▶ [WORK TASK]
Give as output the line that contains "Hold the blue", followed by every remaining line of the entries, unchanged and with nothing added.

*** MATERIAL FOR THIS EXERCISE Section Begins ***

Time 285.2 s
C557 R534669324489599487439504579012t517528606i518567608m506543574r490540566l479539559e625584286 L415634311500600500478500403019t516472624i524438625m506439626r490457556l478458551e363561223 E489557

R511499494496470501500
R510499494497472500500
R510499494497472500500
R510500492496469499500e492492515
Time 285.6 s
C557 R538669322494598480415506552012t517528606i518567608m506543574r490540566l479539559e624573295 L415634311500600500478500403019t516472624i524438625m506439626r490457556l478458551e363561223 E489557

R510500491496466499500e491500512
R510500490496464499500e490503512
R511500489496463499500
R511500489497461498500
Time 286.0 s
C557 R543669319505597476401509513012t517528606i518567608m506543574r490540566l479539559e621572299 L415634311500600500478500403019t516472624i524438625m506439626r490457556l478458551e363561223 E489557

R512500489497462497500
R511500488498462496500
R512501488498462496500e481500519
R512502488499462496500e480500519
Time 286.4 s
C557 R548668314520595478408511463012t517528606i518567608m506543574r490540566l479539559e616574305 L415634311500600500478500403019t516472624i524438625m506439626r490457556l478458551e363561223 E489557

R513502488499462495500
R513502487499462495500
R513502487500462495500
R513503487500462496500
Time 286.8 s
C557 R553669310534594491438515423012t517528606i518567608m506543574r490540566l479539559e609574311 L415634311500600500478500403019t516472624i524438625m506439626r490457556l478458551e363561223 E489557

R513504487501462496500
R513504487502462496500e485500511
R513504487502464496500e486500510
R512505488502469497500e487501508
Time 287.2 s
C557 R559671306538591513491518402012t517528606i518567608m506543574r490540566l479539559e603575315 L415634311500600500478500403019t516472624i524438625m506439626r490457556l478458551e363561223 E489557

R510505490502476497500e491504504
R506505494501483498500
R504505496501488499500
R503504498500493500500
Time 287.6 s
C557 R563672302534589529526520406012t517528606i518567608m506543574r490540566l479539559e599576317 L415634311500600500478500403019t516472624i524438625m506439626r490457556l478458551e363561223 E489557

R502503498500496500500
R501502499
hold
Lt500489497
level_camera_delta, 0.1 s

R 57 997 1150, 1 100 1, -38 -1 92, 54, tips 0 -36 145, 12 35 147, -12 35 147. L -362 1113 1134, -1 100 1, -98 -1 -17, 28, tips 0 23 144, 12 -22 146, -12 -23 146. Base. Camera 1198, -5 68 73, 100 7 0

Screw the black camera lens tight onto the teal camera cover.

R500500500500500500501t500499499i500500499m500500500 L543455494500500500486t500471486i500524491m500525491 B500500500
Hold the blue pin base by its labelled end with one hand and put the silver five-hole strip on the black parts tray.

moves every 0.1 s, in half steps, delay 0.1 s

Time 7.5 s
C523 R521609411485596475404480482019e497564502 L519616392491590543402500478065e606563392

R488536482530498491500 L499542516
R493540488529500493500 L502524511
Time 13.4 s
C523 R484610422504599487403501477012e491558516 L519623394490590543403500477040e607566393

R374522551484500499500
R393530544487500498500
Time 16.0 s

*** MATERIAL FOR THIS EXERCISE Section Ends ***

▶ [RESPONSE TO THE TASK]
Hold the blue pin base by its labelled end with one hand and put the silver five-hole strip on the black parts tray.

moves every 0.1 s, in half steps, delay 0.1 s

Time 7.5 s
C523 R521609411485596475404480482019e497564502 L519616392491590543402500478065e606563392

R488536482530498491500 L499542516
R493540488529500493500 L502524511
Time 13.4 s
C523 R484610422504599487403501477012e491558516 L519623394490590543403500477040e607566393

R374522551484500499500
R393530544487500498500
Time 16.0 s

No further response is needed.